The problem is that leaders of this sort are not confined to the United Kingdom. The message today from the chorus of supposedly reasonable political leaders is that we really have to wait, to delay until some future date all possible progress in the European project. Our citizens are not ready to “continue to pursue integration and political enlargement of the Union”, is, in substance, what is being stated by figures such as Donald Tusk and Jeroen Dijsselbloem, the Dutch finance minister, and that is before turning to leaders further East who share the view of the Polish foreign minister that, for the European Union to emerge unscathed from Brexit, “it is time to re-think the old Franco-German model of closer European integration”. In truth, the propensity of those in power nationally to consider that they alone are able to speak on behalf of their citizens is now becoming intolerable! In whose name do they, in fact, speak? Everyone's? Of course not! They only speak for those closest to them, those who are active in their party. And then - and perhaps even especially - for those who, in their country, shout loudest in their condemnations of Europe - Farage, Le Pen, Wilders and others of that ilk in each of the member states of the Union. This is a time when too many national and European political leaders have become then only too willing mouthpieces of the supporters of the Europe of nationalities which not so long ago led us to two world wars.

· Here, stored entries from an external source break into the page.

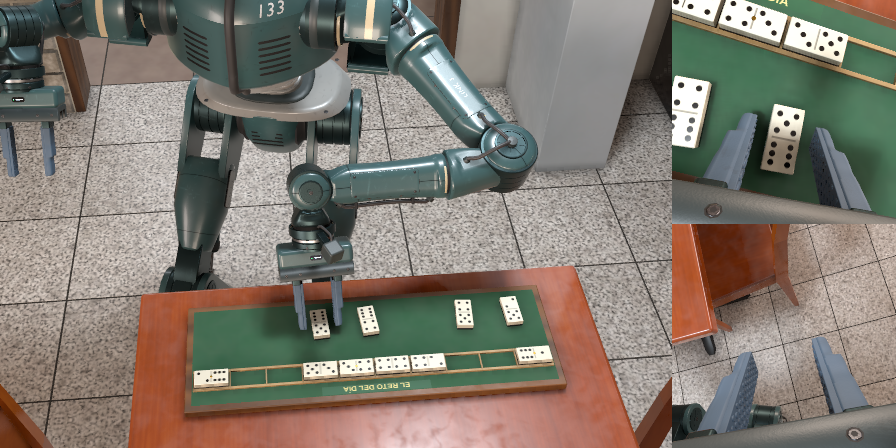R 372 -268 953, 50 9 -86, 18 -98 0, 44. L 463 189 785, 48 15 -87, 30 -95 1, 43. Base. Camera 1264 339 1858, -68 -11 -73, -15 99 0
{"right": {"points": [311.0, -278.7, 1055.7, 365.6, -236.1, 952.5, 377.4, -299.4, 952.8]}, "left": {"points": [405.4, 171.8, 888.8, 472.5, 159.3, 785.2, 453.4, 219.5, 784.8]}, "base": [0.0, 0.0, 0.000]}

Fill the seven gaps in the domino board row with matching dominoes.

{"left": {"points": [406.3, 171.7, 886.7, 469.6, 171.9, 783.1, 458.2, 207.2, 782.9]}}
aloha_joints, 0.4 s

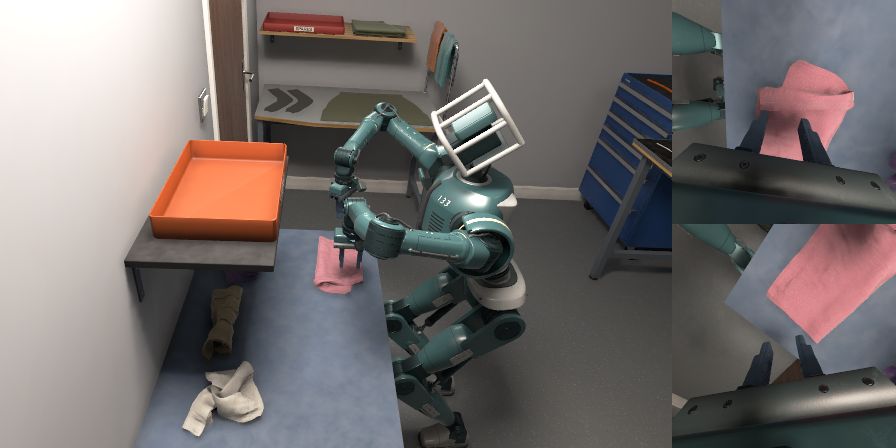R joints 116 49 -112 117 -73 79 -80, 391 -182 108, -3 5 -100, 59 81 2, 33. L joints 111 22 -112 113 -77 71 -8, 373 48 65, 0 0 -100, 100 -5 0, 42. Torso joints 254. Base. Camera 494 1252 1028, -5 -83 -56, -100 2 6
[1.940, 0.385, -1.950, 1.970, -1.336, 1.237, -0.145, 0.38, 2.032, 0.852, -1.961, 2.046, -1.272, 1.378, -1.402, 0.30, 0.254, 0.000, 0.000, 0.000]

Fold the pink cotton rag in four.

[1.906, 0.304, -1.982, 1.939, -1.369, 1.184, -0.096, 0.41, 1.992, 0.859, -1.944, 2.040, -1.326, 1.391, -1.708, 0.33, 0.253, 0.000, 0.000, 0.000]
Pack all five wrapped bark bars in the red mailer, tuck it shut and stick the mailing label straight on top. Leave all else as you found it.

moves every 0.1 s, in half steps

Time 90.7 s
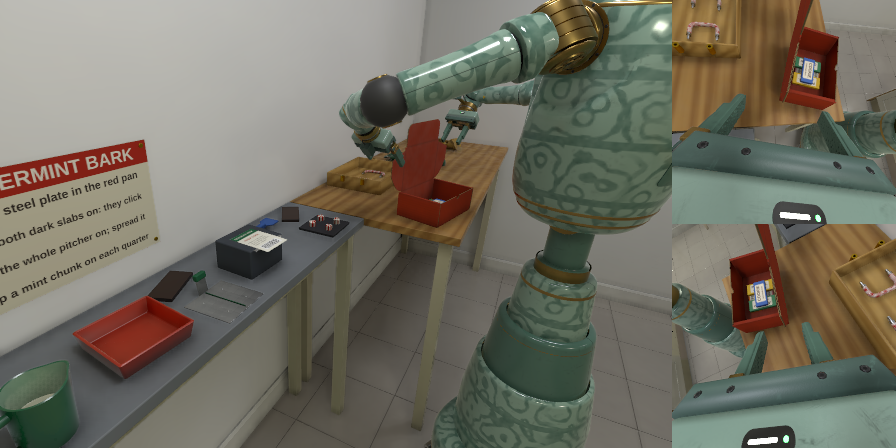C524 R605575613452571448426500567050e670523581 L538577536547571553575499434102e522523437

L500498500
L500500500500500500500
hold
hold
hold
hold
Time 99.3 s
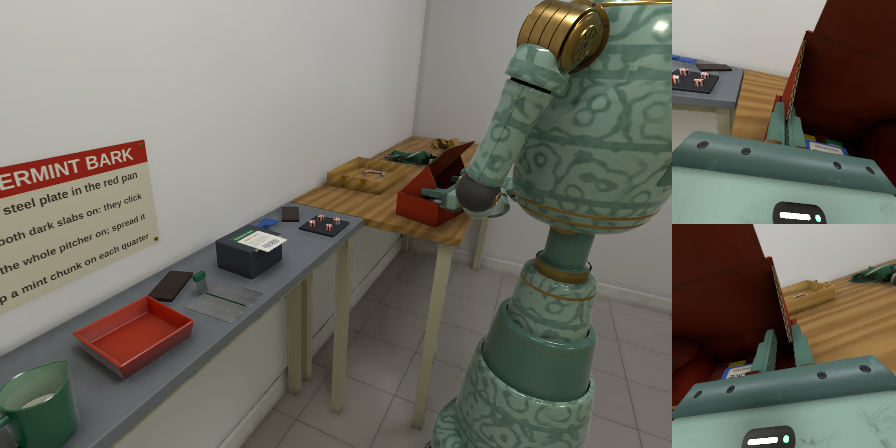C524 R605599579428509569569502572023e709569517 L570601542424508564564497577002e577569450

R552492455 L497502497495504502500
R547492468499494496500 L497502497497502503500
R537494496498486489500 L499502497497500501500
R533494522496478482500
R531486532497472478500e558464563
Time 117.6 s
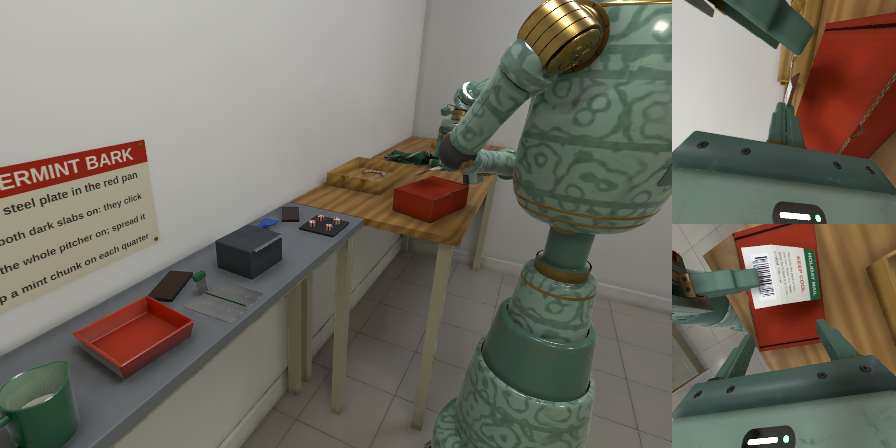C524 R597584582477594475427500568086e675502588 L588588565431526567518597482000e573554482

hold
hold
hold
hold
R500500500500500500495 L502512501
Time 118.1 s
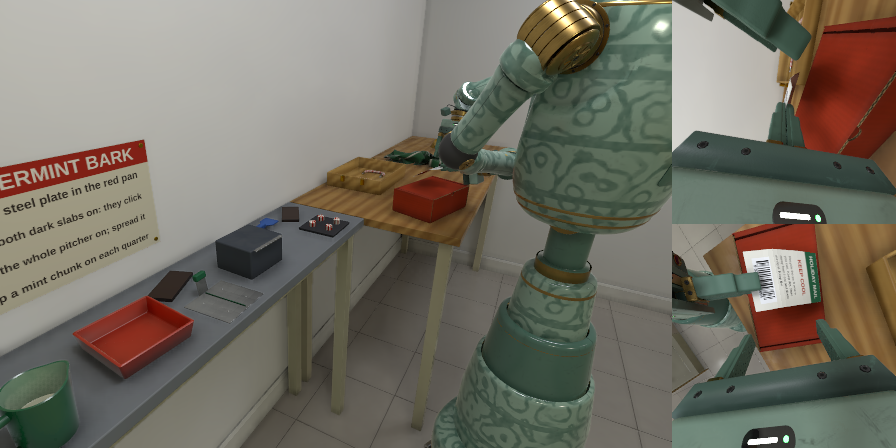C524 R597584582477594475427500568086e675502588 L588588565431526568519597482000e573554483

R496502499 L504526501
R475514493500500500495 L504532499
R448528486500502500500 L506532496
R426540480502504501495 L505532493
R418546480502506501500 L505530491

There was even a minister who suggested after the meeting of the foreign ministers of the six founding states in Berlin on Saturday that only “concrete results”, such as being able to “telephone abroad without having to pay high roaming charges”, would assuage the disaffection facing the EU. Did the fall in telephone roaming charges (imposed by the Commission despite the reluctance of a number of the relevant ministers) have any influence whatsoever on the how the British voted last Thursday? Is there any need to answer this question? Such comments merely further insult citizens' intelligence, as if some leaders were determined that people should be treated like children when it comes to European affairs, which must, no matter what, remain the preserve of national elites.

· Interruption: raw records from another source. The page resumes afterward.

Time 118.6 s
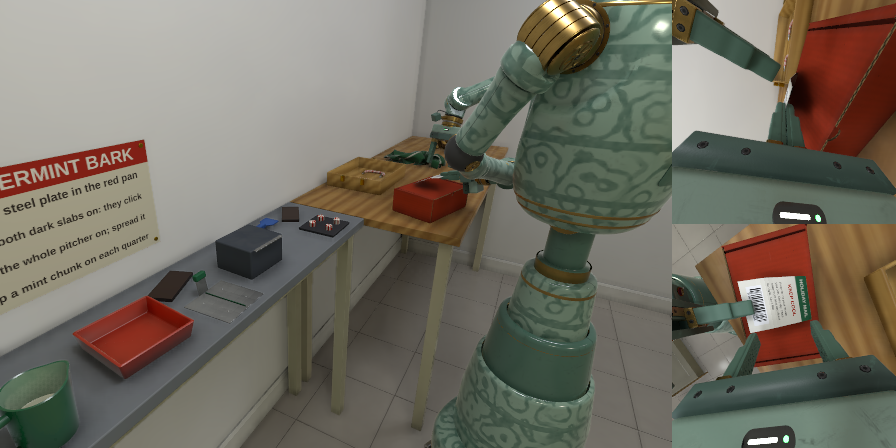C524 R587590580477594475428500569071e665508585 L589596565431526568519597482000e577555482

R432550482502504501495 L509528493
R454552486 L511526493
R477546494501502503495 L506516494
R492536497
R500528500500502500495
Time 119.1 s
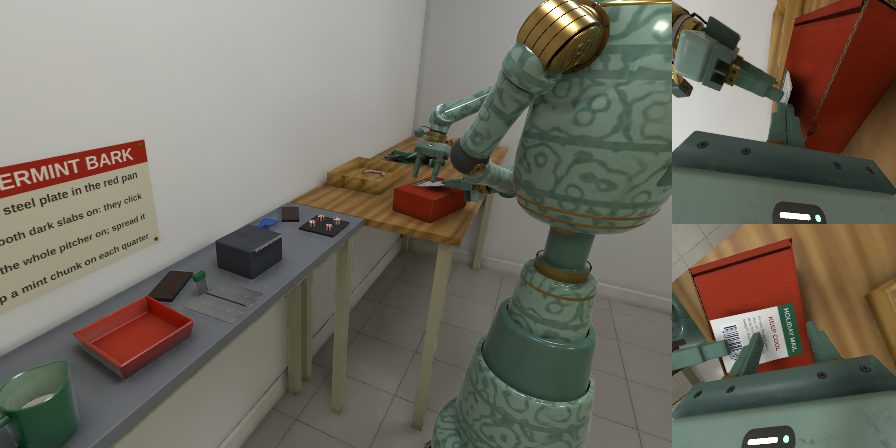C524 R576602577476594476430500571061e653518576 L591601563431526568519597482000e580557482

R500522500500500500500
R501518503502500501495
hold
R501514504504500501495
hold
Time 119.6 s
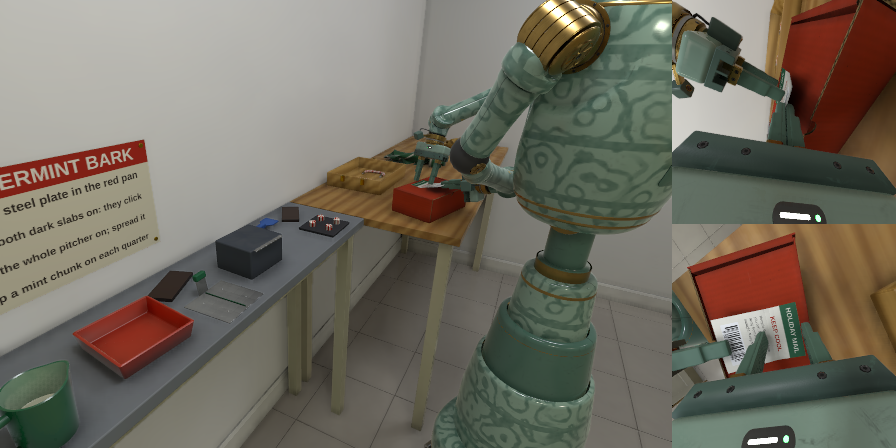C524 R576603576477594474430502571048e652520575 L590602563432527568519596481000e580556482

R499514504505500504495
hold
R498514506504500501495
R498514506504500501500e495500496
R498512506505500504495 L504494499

In his way, that foreign minister vindicated Boris Johnson who, when asked what the “Remain” camp was offering, replied: “steady and miserable erosion of parliamentary democracy in this country”. That response is valid for every country, national executives having long conducted themselves, on the European level, without really needing to account to national parliamentary assemblies, the European Parliament being little more viewed for them than the annoyance of a stone in their shoe. The rise in the power of the European Council has served only to exacerbate this democratic malaise. In reality, European citizens have for a very long time been pushed out of the game by their national political leaders. As Bernard Dreano, a member of the now forgotten “European Citizens Assembly” put it in 1997, they have long been to live in an ersatz democracy, in a system where peoples might possibly be allowed to say “yes” or more probably “no”. And ordinary citizen Dreano added: “We would almost have to invent a new word to describe something that is not exactly a dictatorship but is no longer democracy. Could it be blackmail?”
Who is doing the blackmailing if not national political leaders who claim to be the only ones able to speak on behalf of their citizens but without going to the trouble of listening to them? Who claims the desire to retain national sovereignty as demands from the people? Can the democratic deficit in Europe not, then, be laid at the door of the steadfast will of the national political classes not to concede anything that might affect their grains of power, no matter that this may be harmful to peoples' best interests or risk aggravating resentments? As Philippe Herzog recently observed, “the nation-state wants to be fully sovereign” but it “is not the people”, given that “the culture of power it propagates alienates folks”. The citizens of Europe would do well to take this to heart and to make themselves heard so that, in the coming weeks and months, their will, their expectations are not hijacked and used to back a dream of national sovereignty that is not theirs.